I spent so many years saying that if I saw her described as a person on paper that we would have nothing in common. That is how far our values and beliefs differ. For years we would talk about nothing more than the weather and what was going on with the kids. It was always, but she is my mom, end of story. As I got older, the less I was able and willing to write off her hatred of so many people and her use of extreme, radical religious ideology as an excuse for her actions. I was tired of indirectly hearing that I was a bad person for doing yoga, how I was harming my kids because of it. That I made the wrong choice to get divorced, even though she herself has been divorced multiple times (there was a reason for why hers were acceptable and mine was not). I am looked down on for being too liberal and supportive of anything that has to do with socio-economic equality/gender identity/racial equality/body autonomy…anything that differs from her narrow scope on life. Basically I am one of the worst people. I heard stories that she has told my sisters while I was off at college, none that painted me in a flattering light. And I in return shared with them the stories that she told me about them.

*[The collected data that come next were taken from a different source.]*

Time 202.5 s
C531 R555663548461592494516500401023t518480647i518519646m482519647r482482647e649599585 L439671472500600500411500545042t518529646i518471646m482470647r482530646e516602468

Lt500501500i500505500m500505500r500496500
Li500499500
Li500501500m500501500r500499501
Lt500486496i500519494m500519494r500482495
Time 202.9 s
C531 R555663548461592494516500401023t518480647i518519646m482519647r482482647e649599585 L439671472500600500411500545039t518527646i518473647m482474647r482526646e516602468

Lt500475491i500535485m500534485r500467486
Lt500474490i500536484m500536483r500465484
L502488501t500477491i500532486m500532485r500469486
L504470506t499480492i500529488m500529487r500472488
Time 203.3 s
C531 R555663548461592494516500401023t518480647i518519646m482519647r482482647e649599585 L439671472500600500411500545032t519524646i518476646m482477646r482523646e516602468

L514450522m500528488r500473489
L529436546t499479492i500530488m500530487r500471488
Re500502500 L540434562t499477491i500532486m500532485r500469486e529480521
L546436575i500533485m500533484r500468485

She comes across as supportive on social media, by liking my posts. Just to turn around and complain to people about the content. When she does leave the occasional comment, it is usually an anecdote that somehow one ups my experience. To the world she is nothing but supportive of her children. When in reality it is nearly the opposite.
In her mind she has down nothing wrong and that our lack of a relationship is all on me. She wants control of the narrative and of all those involved in her story. I will never be able to change that. I will never be able to change her. All I can do is to remove her toxicity from my life and begin to heal. Heal to become a stronger, healthier, happier version of myself, not just for me but for my kids. By doing that I rob her of her control and that to her is the scariest thing. The thing she will fight tooth and nail against.
I can’t change what has happened, but I get to decide every day going forth. I can choose who to let into my life and who gets to stay. I will no longer make excuses for those that are harmful in any way. Biological family members do not get a free pass to be bad people. My real family is made up of the people that have supported me and loved me unconditionally. They do not offer their love based on conditions that only serve them and make me prove I deserve it. Toxic is toxic and you deserve more than that. Period.